RAND Corporation, sebuah lembaga penelitian dan
pengembangan swasta terkemuka di AS, melalui sejumlah
penelitian dan pengkajian menyimpulkan bahwa setiap
tindakan kaum terorris adalah tindakan kriminal.
Definisi konsepsi pemahaman lainnya menyatakah
bahwa :
(1)   terorisme bukan bagian dari tindakan perang, sehingga
seyogyanya tetap dianggap sebagai tindakan kriminal, juga
situasi diberlakukannya hukum perang
(2)   sasaran sipil merupakan sasaran utama terorisme, dan
dengan demikian penyerangan terhadap sasaran militer tidak
dapat dikategorikan sebagai tindakan terorisme
(3)   meskipun dimensi politik aksi teroris tidak boleh dinilai,
aksi terorisme itu dapat saja mengklaim tuntutanan bersifat
politis
a.      Ciri-ciri terorisme
Menurut beberapa literatur dan reference termasuk surat
kabar dapat disimpulkan bahwa ciri-ciri terorisme adalah :
1.      Organisasi yang baik, berdisiplin tinggi & militant
2.      Mempunyai tujuan politik, ideologi tetapi melakukan
kejahatan kriminal untuk mencapai tujuan.
3.      Tidak mengindahkan norma-norma universal yang berlaku,
seperti agama, hukum dan HAM.
4.      Memilih sasaran yang menimbulkan efek psikologis yang
tinggi untuk menimbulkan rasa takut dan mendapatkan
publikasi yang luas.
5.      Menggunakan cara-cara antara lain seperti : pengeboman,
penculikan, penyanderaan, pembajakan dan sebagainya yang
dapat menarik perhatian massa/publik.
Yon seorang Koordinator Bidang Kajian, Publikasi, dan
Penelitian Pusat Kajian Timur Tengah dan Islam Universitas
Indonesia itu menjelaskan, secara umum pelaku terorisme,
termasuk pelaku bom bunuh diri, berdasarkan motivasi dapat
dibedakan dalam empat kategori.
Kategori pertama, berkaitan dengan ideologi dan
keyakinan, yakni kelompok teroris yang dimotivasi oleh
ajaran agama biasanya dididik dalam lembaga-lembaga
pendidikan keagamaan dalam waktu yang lama dan
dipersiapkan untuk aktifitas terorisme.
"Kelompok ini biasanya memiliki ciri-ciri keagamaan
tertentu. Melihat trend pengeboman di Indonesia pada
dasawarsa terakhir ini dapat disimpulkan bahwa terorisme
dengan motivasi ajaran agama secara murni hampir dipastikan
telah hilang.
Hal itu, lanjutnya, karena komunitas agama di Indonesia
tidak menolerir segala bentuk aksi terorisme. Bahkan
kelompok-kelompok yang dianggap keras sekalipun, seperti
Ustaz Abu Bakar Baasyir dan Majelis Mujahidin Indonesia
(MMI), secara tegas menolak cara-cara yang dilakukan
kelompok Noordin M Top.
Kategori kedua, kelompok yang tereksploitasi.
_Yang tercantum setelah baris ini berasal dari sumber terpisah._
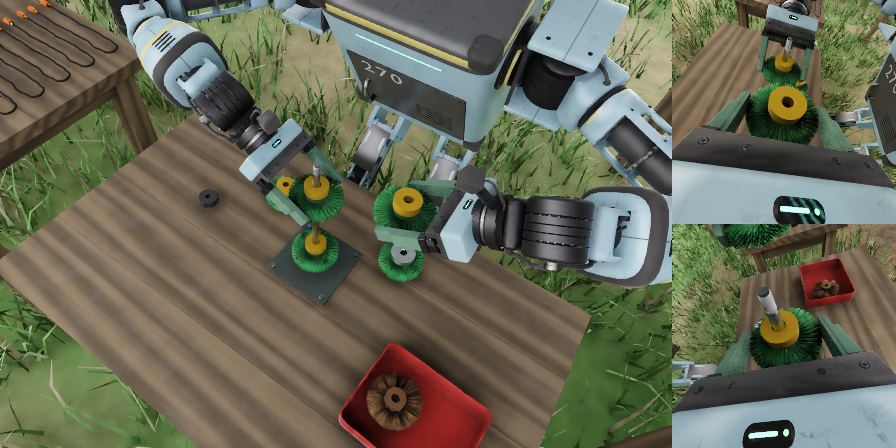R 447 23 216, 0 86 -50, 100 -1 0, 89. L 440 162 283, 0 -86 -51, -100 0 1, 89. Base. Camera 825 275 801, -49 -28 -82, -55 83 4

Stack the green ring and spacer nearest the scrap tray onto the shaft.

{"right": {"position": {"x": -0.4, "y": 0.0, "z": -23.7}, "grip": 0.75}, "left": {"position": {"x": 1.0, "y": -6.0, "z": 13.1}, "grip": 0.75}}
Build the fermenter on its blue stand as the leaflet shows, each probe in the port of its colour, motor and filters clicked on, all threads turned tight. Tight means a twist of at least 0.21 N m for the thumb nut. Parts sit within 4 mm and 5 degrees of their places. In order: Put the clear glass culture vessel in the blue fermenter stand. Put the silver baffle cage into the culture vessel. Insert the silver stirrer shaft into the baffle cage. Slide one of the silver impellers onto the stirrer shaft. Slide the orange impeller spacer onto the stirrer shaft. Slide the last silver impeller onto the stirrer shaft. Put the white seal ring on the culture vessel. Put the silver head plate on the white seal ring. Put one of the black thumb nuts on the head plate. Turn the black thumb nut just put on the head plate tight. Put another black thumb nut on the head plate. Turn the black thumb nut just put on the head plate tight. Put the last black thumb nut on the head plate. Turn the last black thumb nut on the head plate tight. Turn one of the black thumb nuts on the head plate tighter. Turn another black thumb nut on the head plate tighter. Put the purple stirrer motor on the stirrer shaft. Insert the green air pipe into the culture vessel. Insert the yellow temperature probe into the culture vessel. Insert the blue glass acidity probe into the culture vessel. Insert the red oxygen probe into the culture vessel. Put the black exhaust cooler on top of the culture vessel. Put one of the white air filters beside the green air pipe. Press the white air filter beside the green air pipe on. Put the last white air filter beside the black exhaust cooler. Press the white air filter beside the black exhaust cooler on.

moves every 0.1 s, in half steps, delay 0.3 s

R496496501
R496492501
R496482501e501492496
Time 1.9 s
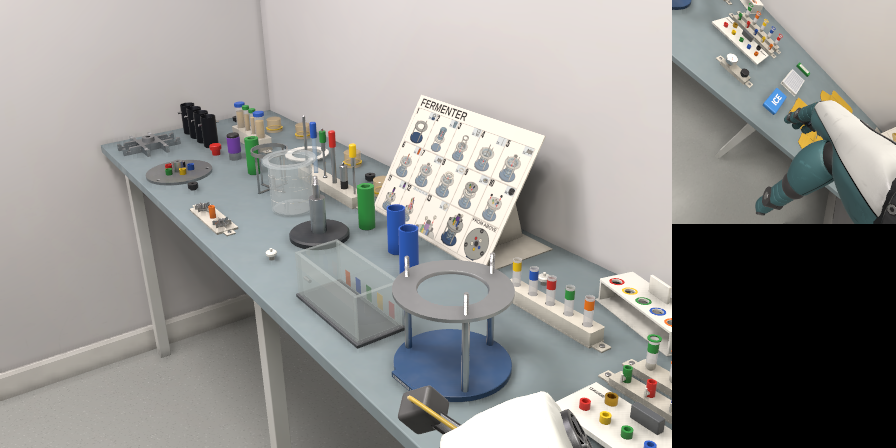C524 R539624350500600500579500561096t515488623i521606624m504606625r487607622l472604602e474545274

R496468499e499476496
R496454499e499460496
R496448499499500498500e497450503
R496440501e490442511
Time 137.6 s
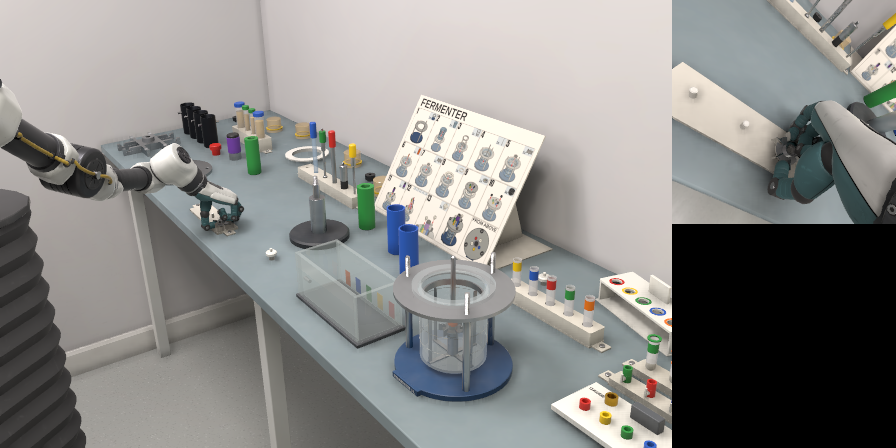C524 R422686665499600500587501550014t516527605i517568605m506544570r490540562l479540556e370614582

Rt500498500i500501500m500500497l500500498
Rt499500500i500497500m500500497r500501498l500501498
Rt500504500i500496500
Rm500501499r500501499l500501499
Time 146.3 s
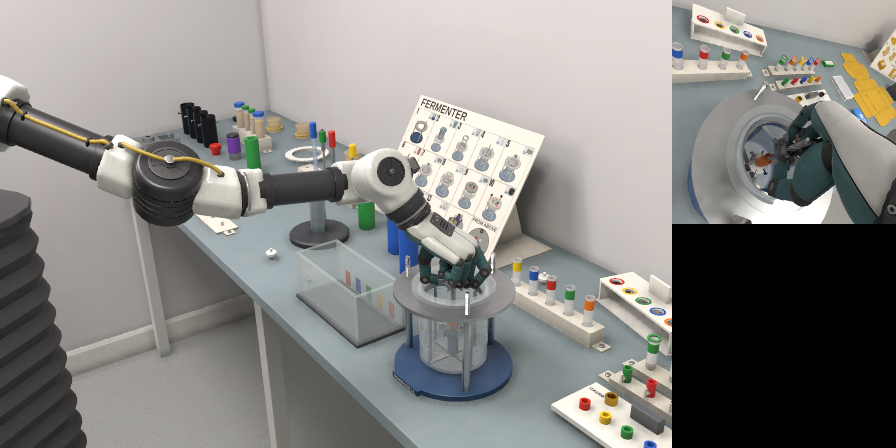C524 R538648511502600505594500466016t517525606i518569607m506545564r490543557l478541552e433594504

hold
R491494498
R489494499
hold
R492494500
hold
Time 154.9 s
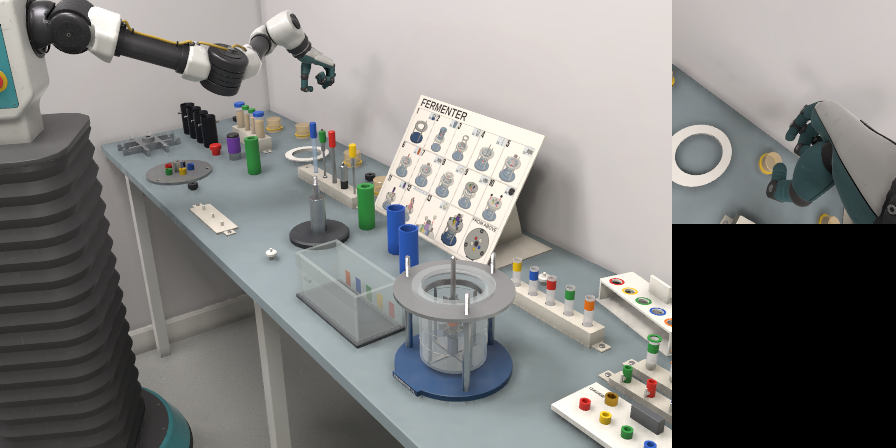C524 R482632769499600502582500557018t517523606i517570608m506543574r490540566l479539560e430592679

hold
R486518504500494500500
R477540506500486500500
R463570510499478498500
Kelompok inilah yang mendominasi aksi-aksi terorisme di
Indonesia.
Walaupun pelaku mendapatkan indoktrinasi dan sekaligus
proyeknya dari anggota dalam jaringan teroris di Indonesia,
tetapi sebagian besar tidak mengenal dengan baik orang telah
mencuci otaknya (brainwashing),
mereka yang dapat dieksploitasi menjadi suicide bombers
(pelaku bom bunuh diri) adalah yang memiliki perasaan
bersalah atau merasa hidupnya tak bermakna.
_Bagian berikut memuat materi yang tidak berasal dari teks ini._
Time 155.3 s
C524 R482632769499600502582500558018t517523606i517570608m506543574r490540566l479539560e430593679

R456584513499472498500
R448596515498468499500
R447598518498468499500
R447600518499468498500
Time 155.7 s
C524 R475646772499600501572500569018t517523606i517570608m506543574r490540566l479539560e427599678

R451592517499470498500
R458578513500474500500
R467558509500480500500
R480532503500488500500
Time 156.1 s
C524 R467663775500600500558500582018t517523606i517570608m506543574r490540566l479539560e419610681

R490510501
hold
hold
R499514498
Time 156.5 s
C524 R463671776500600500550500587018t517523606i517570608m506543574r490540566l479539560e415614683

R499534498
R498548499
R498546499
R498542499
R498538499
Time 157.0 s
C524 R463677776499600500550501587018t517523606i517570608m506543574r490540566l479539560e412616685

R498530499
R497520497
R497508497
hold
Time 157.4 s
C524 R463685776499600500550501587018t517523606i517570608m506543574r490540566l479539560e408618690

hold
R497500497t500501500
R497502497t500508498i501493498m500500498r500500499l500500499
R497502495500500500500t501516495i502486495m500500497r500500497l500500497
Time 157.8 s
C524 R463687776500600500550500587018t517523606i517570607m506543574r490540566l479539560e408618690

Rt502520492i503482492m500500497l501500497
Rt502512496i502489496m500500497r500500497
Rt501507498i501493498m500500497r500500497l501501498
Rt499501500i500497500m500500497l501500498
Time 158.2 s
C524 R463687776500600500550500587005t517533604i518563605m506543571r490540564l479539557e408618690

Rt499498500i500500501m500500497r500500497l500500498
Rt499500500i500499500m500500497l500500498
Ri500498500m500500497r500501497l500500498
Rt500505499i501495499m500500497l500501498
Sebagian besar dari mereka berasal dari segmen pemuda
yang bermasalah secara psikologis dan sosial, serta bukan
berasal dari kelompok religius.
"Ciri-cirinya pun berbeda dengan kategori pertama. Mereka
tidak direkrut di masjid tetapi di jalan. Tentu mengeksploitasi
segmen masyarakat seperti ini sangat mudah dan inilah yang
menjadi fenomena terorisme di Indonesia," ujarnya.
Kategori ketiga, dimotivasi oleh balas dendam atas
kekerasan oleh rezim Orde Baru terhadap anggota keluarga
mereka, Kelompok ini dapat berasal dari keluarga Darul Islam
(DI). Hanya saja untuk saat ini tentu sangat susah
mendapatkan keluarga DI yang masih mengalami trauma
kekerasan yang diterima oleh keluarga mereka.
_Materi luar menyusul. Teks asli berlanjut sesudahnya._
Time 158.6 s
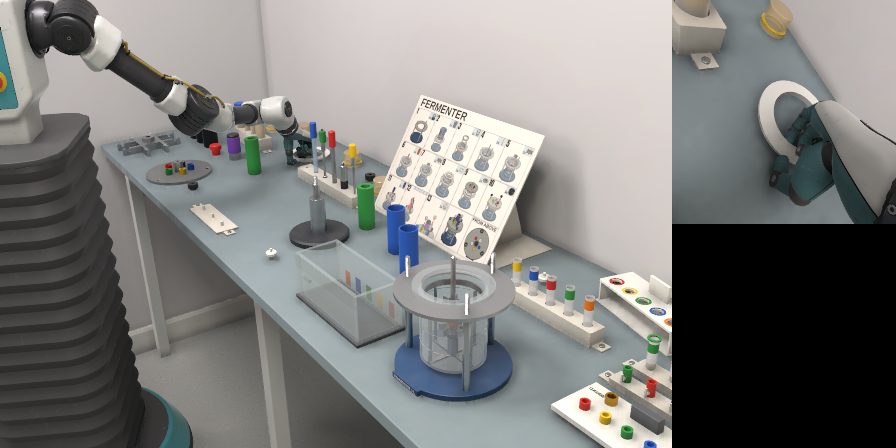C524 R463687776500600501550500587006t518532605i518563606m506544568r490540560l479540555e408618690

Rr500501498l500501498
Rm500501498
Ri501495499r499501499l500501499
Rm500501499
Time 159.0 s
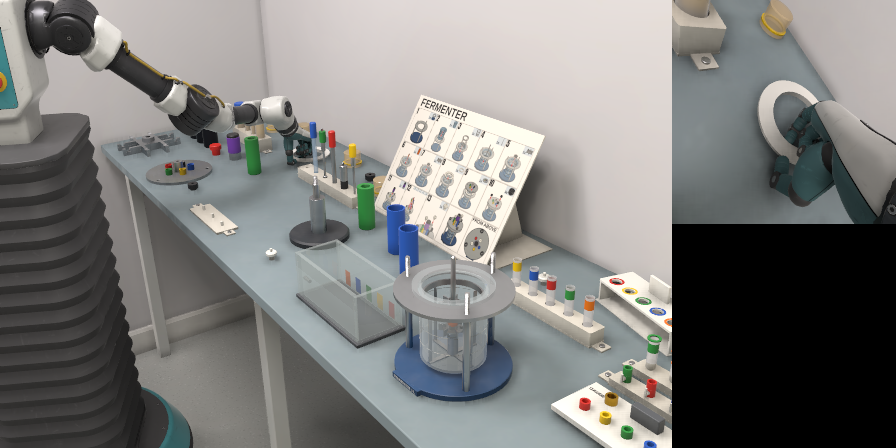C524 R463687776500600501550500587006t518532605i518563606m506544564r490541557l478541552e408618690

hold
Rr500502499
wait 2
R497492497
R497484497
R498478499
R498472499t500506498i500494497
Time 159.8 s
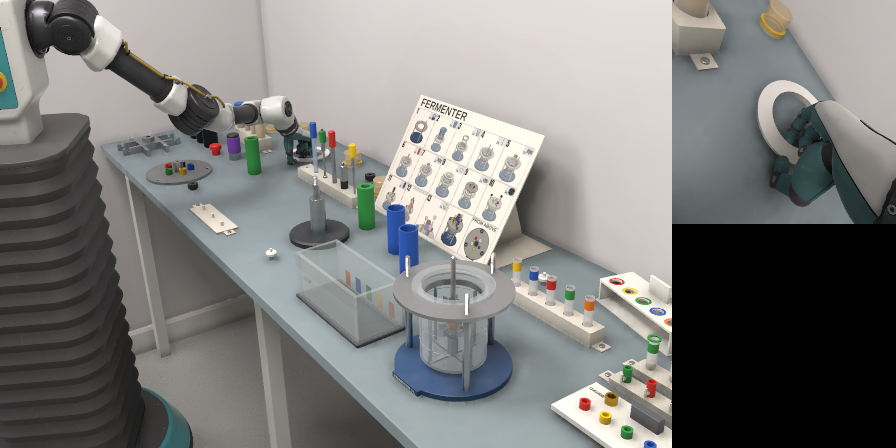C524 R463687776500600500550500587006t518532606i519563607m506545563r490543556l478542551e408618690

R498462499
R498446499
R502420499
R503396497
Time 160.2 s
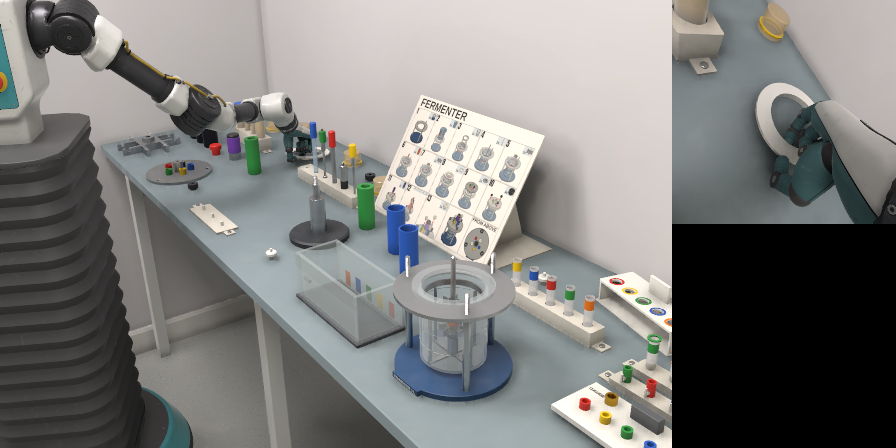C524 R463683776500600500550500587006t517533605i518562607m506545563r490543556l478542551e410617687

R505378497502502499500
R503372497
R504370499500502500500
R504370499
Sedangkan kategori keempat adalah kelompok separatis
yang berkembang di Indonesia.
Pada kenyataannya, kata Yon, kelompok itu telah melakukan
transformasi kepada gerakan politik dan berdamai dengan
pemerintah Indonesia.

b.      Bentuk-bentuk Terorisme.


Dilihar dari cara-cara yang digunakan :
1) Teror Fisik yaitu teror untuk menimbulkan ketakutan,
kegelisahan memalui sasaran pisik jasmani dalam bentuk
pembunuhan, penganiayaan, pemerkosaan, penyanderaan
penyiksaan dsb, sehingga nyata-nyata dapat dilihat secara
pisik akibat tindakan teror.
2) Teror Mental, yaitu teror dengan menggunakan segala macam
cara yang bisa menimbulkan ketakutan dan kegelisahan tanpa
harus menyakiti jasmani korban (psikologi korban sebagai
sasaran) yang pada tingkat tertentu dapat menimbulkan
tekanan batin yang luar biasa akibatnya bisa gila, bunuh diri,
putus asa dsb.
Dilihat dari Skala sasaran teror :
1) Teror Nasinal, yaitu teror yang ditujukan kepada pihak-pihak
yang ada pada suatu wilayah dan kekuasaan negara tertentu,
yang dapat berupa : pemberontakan bersenjata, pengacauan
stabilitas nasional, dan gangguan keamanan nasional.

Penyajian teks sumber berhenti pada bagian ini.